Updated: August 16, 2021 10:24 PM
Created: August 16, 2021 08:25 PM
As children prepare to head back to the classroom in a matter of weeks, the biggest public school districts in Minnesota are not tracking which teachers have received the COVID-19 vaccine, despite growing concerns about safety in the classroom.
The latest surge in COVID-19 cases around the country has pushed a growing number of public school districts — from California and Denver to New York City — to require teachers to show proof that they’ve been vaccinated, or face frequent testing.
So far, no district in Minnesota has followed that lead, raising questions about how many unvaccinated teachers will be walking into classrooms full of young students not yet eligible for the vaccine.
The federal Equal Employment Opportunity Commission confirmed back in May that employers can not only ask their employees if they have been vaccinated, but they can also require it.
The state’s largest teachers union, Education Minnesota, echoed that guidance in a memo on vaccines published on its website last month.
“Based on this guidance, it is likely the case that schools may legally ask staff whether or not they are vaccinated,” the document reads.
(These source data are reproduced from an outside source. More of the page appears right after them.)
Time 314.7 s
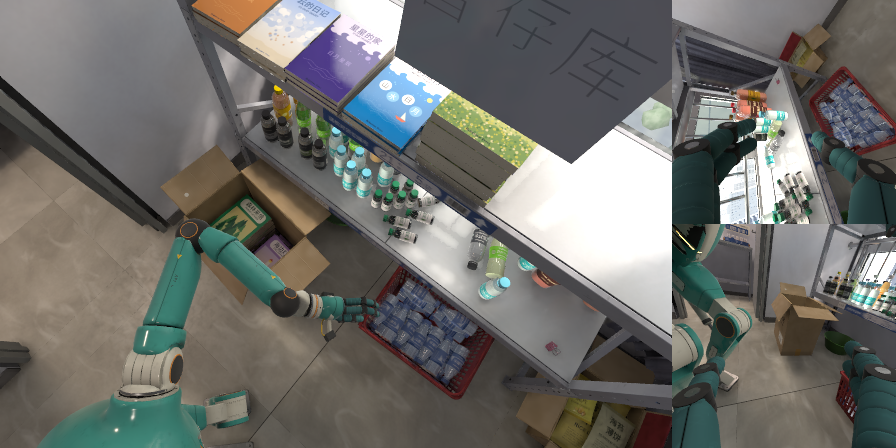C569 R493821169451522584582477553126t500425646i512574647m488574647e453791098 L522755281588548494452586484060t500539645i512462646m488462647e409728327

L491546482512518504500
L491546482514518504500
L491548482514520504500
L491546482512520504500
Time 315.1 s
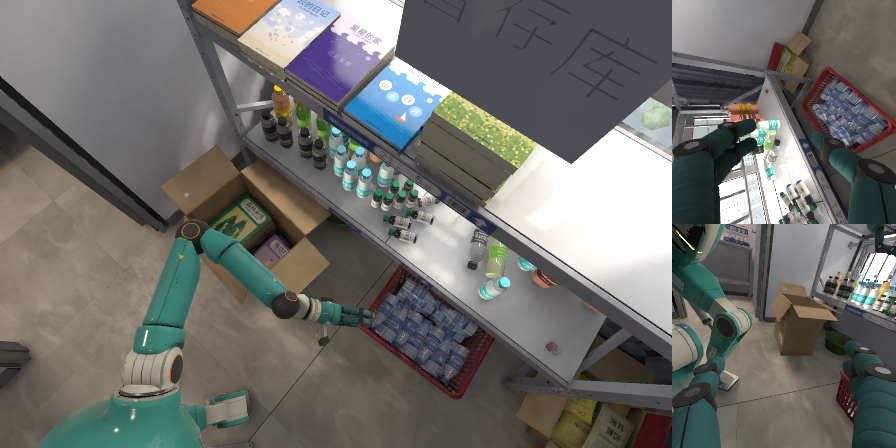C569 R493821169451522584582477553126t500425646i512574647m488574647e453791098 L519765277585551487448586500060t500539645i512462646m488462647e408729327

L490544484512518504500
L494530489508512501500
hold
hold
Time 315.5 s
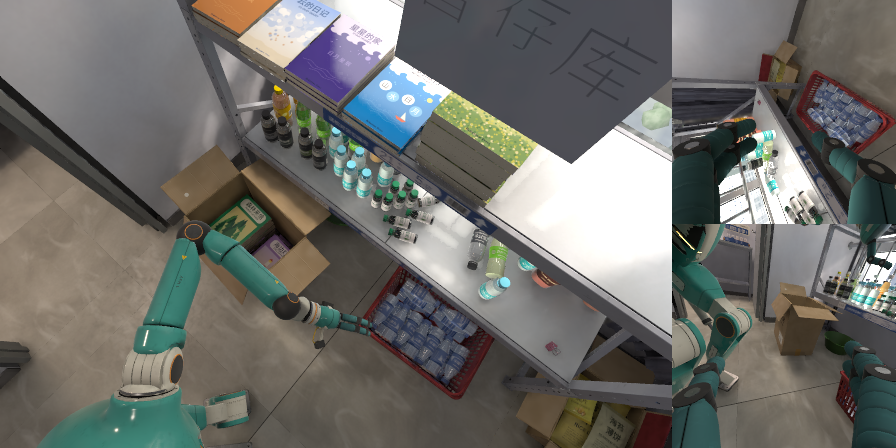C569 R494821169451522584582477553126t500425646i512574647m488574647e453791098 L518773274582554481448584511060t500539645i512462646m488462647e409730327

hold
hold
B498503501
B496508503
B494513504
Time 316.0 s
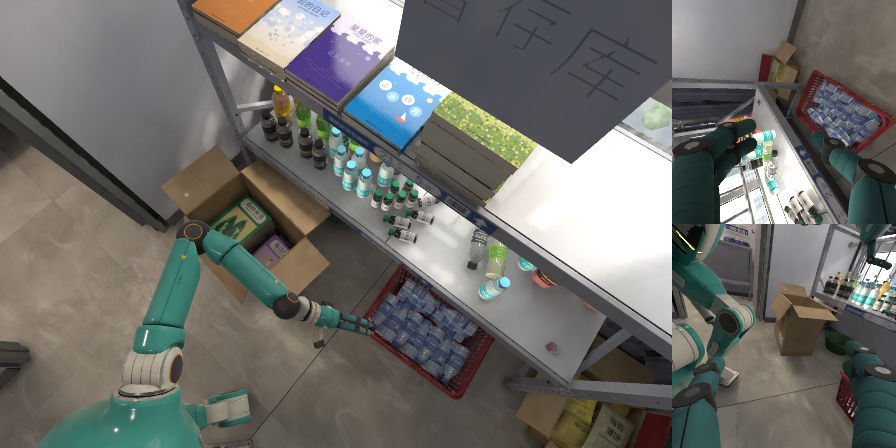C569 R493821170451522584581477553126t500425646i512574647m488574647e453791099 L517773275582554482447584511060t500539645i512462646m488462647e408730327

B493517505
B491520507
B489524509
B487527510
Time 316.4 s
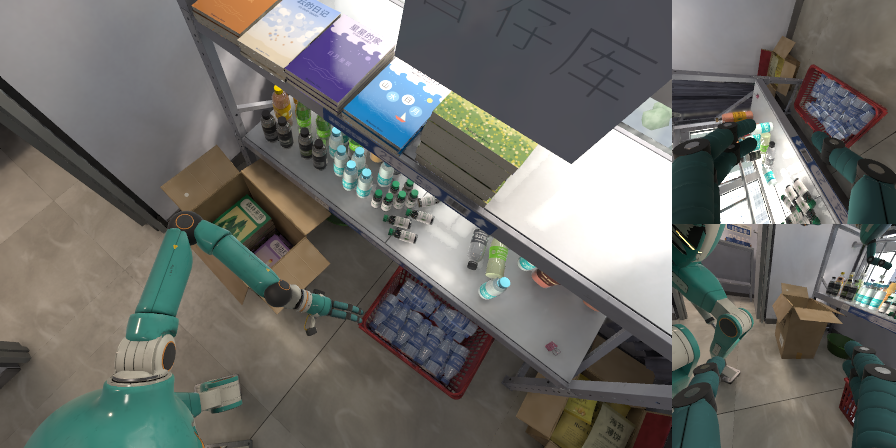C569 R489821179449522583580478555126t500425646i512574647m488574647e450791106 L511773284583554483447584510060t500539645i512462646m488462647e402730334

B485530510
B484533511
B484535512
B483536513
Despite those guidelines, 5 INVESTIGATES has learned that none of the 20 biggest school districts in the state are currently asking teachers for their vaccination status.
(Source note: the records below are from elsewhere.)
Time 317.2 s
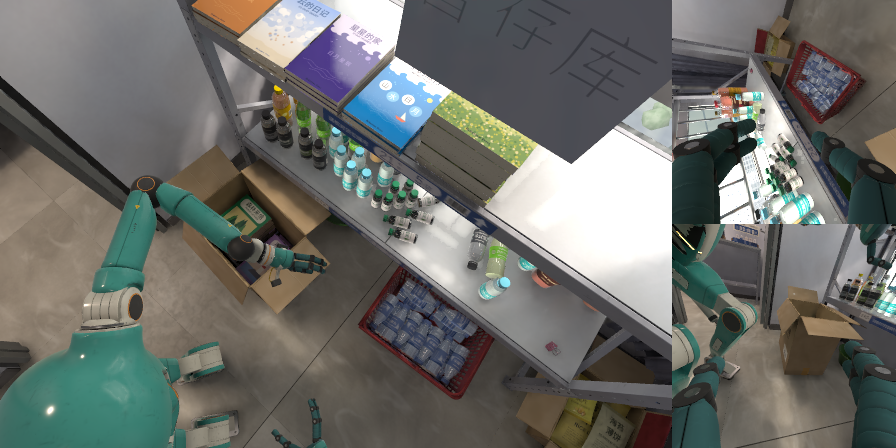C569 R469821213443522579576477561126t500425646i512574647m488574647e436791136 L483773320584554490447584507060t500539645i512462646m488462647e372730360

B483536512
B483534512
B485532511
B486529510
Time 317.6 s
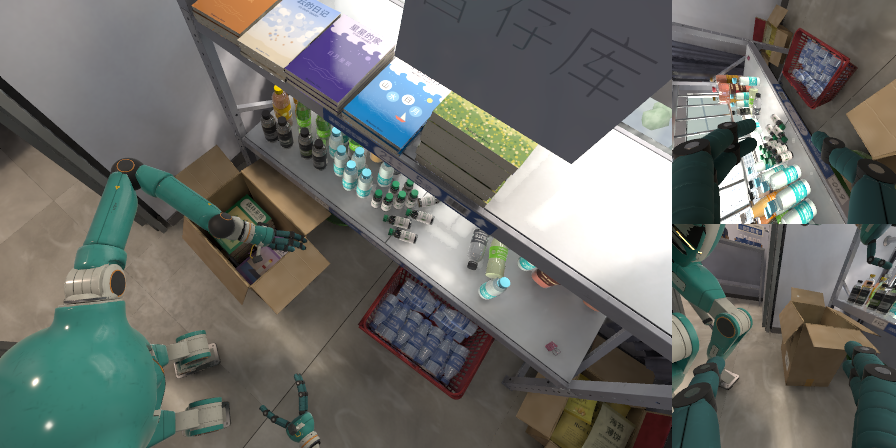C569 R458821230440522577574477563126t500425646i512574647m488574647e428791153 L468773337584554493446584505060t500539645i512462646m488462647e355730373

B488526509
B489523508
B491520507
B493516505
Only three districts have a general idea of their vaccination rate within their schools, based on months-old voluntary surveys or clinics held on-site back in the spring.
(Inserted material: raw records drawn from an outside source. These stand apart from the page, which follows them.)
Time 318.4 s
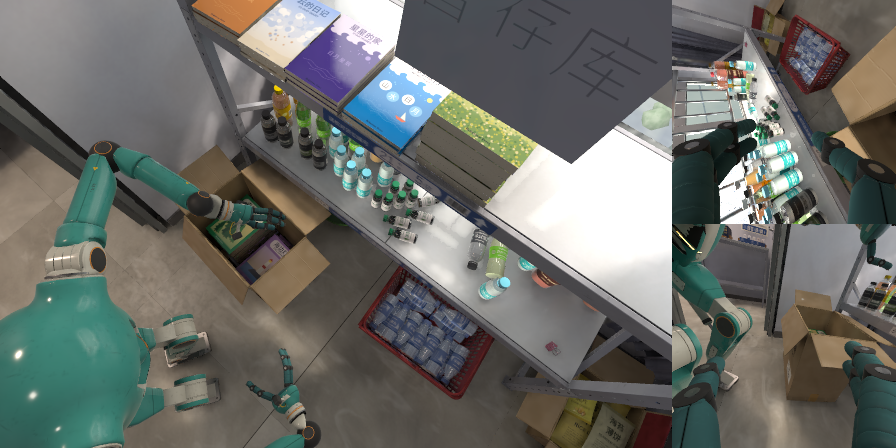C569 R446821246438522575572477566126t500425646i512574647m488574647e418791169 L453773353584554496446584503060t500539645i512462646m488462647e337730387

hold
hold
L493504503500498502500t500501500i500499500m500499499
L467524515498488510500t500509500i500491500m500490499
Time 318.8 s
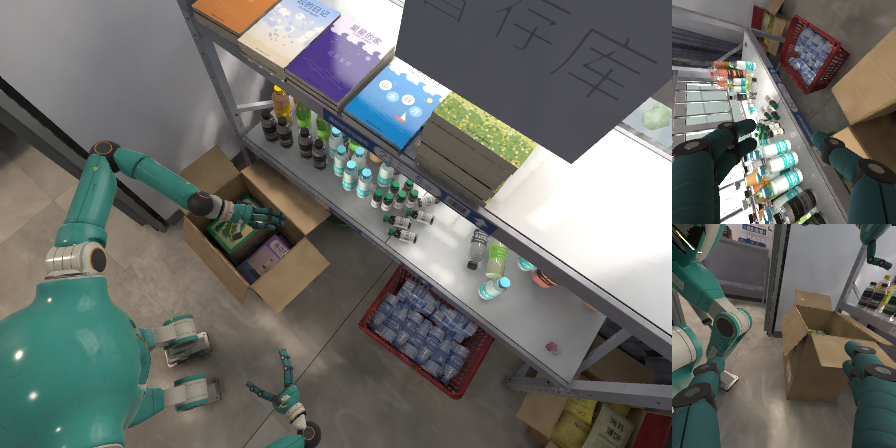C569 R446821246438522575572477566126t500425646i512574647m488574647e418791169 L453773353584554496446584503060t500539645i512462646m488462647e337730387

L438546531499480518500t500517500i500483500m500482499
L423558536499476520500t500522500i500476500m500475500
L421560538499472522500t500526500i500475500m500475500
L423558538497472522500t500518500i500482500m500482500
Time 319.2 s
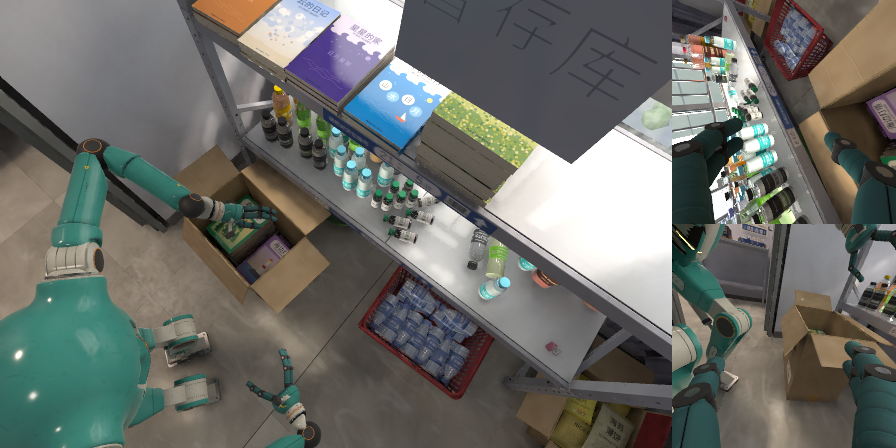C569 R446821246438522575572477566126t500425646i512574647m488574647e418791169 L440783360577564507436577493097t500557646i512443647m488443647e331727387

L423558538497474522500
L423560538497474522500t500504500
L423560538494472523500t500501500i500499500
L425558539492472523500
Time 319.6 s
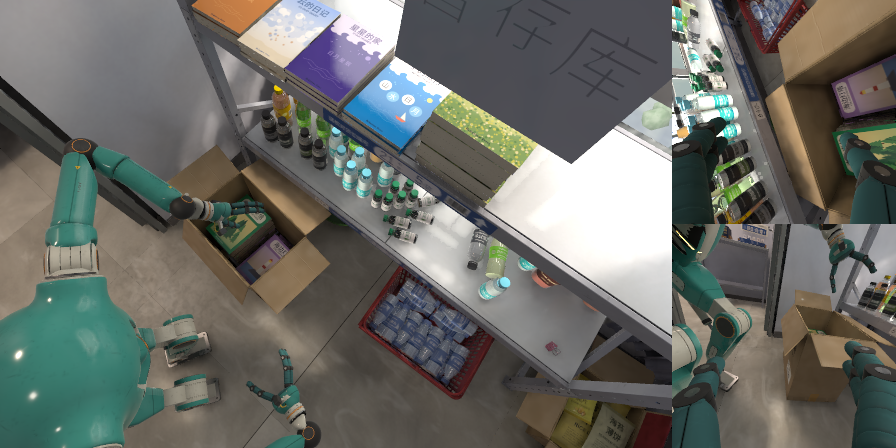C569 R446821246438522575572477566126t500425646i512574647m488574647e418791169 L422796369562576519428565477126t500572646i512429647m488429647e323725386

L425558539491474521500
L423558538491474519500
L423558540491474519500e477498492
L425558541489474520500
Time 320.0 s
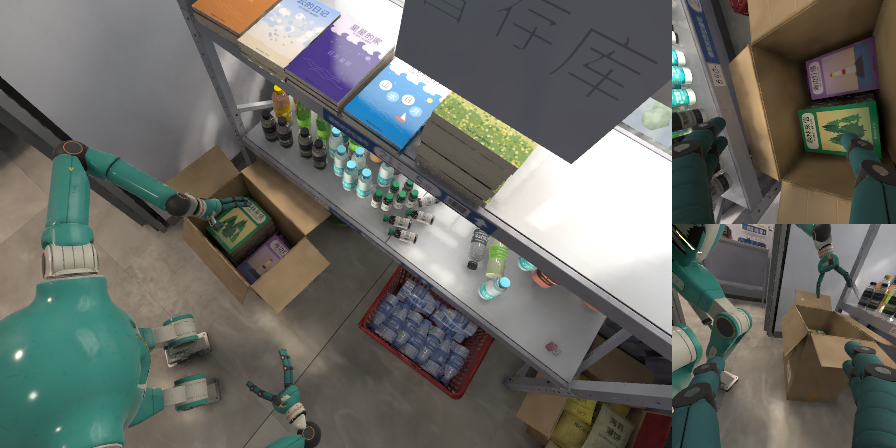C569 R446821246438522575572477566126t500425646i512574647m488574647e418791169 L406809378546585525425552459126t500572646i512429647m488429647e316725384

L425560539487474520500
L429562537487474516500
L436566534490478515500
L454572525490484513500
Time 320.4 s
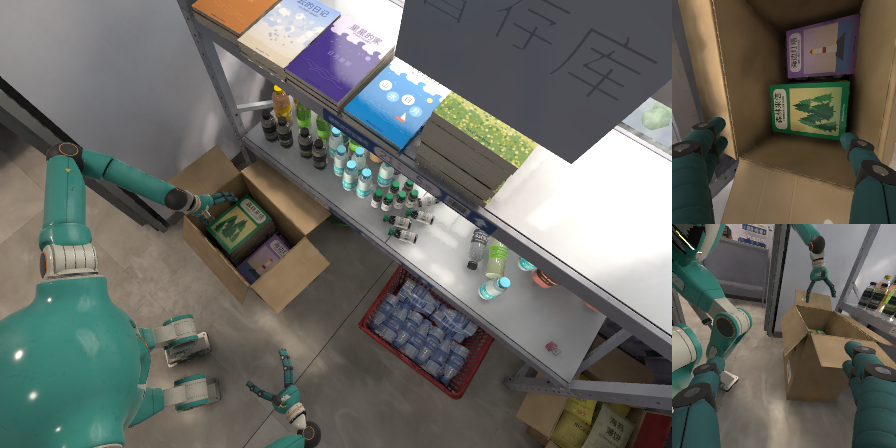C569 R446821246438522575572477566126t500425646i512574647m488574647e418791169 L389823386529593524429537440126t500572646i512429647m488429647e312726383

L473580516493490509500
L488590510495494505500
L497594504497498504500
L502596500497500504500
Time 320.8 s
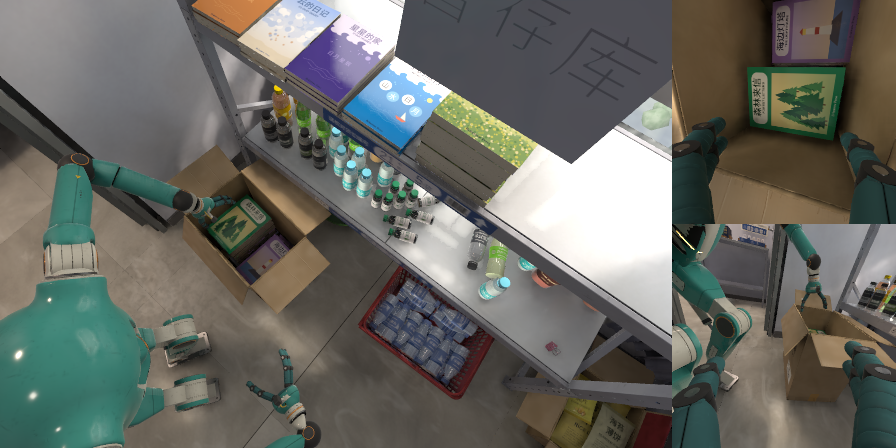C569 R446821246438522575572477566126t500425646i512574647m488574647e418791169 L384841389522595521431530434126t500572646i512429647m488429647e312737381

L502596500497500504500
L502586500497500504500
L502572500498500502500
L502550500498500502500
When asked for their rationale for not tracking the vaccine status among staff, districts initially provided 5 INVESTIGATES with a variety of explanations, including some that are factually incorrect.
“We do not collect this information because it is private,” a spokesperson for Prior Lake schools said.
In Bloomington, a spokesperson said that “Vaccine data is protected by HIPPA (sic).” The person later walked back the claim.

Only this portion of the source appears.